04 out 2022 às 09:51

CRISTINA CAMARGO

Imagem do meteoro registrada pelo Observatório Espacial Heller & Jung, localizado em Taquara (RS)
Imagem do meteoro registrada pelo Observatório Espacial Heller & Jung, localizado em Taquara (RS) Crédito: Reprodução
O Observatório Espacial Heller & Jung, localizado em Taquara, no Rio Grande do Sul, registrou na madrugada de segunda-feira (3) o maior meteoro bólido sobre o estado em 2022.
O registro foi feito às 2h26 por uma câmera posicionada como se estivesse 100% olhando para cima, segundo o professor Carlos Jung, fundador do observatório.
"O meteoro ingressou na atmosfera a uma altitude de 107,1 km e foi extinto a uma altitude de 81,8 km possivelmente sobre a cidade de Capão da Canoa, no Rio Grande do Sul", explicou Jung em um vídeo em que compartilhou o registro.
De acordo com ele, o meteoro é da chuva "october gamma puppids", teve duração de 5 segundos e magnitude de -9, a maior registrada este ano no Rio Grande do Sul.
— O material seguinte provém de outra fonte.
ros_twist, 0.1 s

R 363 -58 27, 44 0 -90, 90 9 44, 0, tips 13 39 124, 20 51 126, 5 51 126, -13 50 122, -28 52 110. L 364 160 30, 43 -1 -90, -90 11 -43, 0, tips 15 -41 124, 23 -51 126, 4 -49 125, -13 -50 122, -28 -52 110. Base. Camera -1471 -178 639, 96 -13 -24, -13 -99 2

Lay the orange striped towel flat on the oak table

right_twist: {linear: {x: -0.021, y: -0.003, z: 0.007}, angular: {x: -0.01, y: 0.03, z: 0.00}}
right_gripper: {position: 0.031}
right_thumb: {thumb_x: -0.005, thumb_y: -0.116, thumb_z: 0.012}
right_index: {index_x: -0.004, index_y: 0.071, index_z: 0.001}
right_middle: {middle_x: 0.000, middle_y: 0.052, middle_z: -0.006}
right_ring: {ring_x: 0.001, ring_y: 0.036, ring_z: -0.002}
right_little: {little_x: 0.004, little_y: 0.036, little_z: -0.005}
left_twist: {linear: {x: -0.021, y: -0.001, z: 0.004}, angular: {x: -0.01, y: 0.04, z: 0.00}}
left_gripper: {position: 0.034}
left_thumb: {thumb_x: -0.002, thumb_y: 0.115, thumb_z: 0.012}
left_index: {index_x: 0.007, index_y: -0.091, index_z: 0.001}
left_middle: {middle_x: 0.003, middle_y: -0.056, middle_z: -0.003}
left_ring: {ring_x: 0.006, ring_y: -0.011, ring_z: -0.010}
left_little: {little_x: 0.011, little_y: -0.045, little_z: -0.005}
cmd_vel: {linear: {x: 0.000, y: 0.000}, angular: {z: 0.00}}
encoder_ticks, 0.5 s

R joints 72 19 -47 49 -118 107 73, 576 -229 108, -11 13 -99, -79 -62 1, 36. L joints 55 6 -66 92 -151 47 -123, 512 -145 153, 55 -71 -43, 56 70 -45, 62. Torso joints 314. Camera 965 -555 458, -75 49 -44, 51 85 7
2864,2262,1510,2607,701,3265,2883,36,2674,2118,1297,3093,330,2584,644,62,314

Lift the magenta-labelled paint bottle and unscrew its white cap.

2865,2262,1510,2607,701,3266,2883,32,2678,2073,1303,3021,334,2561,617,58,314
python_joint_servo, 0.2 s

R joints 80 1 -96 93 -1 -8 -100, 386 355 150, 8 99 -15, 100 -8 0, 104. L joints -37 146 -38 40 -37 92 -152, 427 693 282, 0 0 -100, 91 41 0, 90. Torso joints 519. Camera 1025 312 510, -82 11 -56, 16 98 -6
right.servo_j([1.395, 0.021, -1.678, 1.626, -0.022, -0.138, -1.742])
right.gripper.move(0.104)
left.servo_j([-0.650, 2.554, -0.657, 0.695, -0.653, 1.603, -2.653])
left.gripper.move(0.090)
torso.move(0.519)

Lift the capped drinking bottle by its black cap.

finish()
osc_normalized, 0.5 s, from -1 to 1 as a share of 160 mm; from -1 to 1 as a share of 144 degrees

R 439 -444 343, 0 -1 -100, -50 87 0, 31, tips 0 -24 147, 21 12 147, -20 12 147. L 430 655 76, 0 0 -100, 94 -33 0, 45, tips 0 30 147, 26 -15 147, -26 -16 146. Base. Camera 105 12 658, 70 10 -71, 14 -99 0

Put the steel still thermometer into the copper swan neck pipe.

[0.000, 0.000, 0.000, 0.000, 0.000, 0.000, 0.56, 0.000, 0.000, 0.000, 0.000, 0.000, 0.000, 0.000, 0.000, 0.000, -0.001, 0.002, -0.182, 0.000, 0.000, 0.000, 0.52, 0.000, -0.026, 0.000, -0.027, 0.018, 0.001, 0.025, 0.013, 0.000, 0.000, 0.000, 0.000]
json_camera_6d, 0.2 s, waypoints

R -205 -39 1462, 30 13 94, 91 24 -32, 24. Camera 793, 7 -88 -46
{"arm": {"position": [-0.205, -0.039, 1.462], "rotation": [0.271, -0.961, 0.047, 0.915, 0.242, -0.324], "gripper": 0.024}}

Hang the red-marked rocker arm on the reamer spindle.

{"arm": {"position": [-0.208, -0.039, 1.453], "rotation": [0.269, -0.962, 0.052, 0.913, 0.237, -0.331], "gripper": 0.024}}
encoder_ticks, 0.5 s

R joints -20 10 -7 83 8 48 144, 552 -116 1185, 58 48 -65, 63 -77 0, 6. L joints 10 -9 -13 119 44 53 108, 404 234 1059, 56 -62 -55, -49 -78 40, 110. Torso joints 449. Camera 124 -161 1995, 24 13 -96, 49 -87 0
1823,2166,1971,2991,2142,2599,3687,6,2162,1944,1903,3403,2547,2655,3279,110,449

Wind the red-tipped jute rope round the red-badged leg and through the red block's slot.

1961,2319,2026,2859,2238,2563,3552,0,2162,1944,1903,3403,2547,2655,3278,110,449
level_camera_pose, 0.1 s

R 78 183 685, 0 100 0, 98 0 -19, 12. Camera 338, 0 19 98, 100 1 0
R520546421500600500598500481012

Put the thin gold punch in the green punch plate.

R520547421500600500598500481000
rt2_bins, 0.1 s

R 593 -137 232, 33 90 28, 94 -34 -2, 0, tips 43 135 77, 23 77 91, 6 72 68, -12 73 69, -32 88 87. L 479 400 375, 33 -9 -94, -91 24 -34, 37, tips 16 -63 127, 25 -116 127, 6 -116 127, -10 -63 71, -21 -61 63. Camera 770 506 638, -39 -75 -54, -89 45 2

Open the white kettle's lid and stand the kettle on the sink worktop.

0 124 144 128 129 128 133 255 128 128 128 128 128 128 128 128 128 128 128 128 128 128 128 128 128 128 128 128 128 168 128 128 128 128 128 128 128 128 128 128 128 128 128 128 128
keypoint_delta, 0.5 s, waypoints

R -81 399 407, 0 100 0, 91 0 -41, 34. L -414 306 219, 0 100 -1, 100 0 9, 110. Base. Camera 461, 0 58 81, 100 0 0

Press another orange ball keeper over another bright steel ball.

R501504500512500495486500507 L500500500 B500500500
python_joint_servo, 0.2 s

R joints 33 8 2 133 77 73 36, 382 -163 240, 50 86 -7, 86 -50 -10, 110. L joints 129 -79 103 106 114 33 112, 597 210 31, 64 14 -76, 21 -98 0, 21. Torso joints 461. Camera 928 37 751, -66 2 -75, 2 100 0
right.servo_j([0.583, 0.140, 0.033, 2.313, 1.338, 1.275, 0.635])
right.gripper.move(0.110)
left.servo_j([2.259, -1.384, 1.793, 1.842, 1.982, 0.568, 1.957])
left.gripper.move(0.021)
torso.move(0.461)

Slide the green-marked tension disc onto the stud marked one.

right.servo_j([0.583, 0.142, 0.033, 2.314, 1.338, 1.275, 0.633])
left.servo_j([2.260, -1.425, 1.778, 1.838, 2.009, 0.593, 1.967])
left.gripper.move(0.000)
Para que um meteoro seja classificado como um bólido é necessário que a intensidade do seu brilho seja igual ou maior a um brilho análogo ao do planeta Vênus.
O Observatório Espacial Heller & Jung possui 20 câmeras que funcionam durante as noites e registram imagens de meteoros e satélites.
Na madrugada de 3 de agosto, moradores da capital e do interior de São Paulo relataram terem visto um clarão no céu por volta das 5h, seguido de um rastro luminoso em direção ao chão.
"Tudo indica ser um meteoro do tipo bólido. Eles são bem comuns, ocorrem o tempo todo porque a Terra é atingida por toneladas de matéria interplanetária diariamente, mas como a maior parte da Terra é água, os bólidos ocorrem no mar e acabam não sendo registrados", explicou, na ocasião, o astrônomo Marcelo De Cicco, coordenador do projeto Exoss de estudo de meteoros ligado ao Observatório Nacional.
O astrônomo afirmou que a queda de um meteoro como o registrado em agosto pode acontecer em qualquer ponto do planeta e que não há nada que indique a existência de um lugar mais propenso a registros como esse.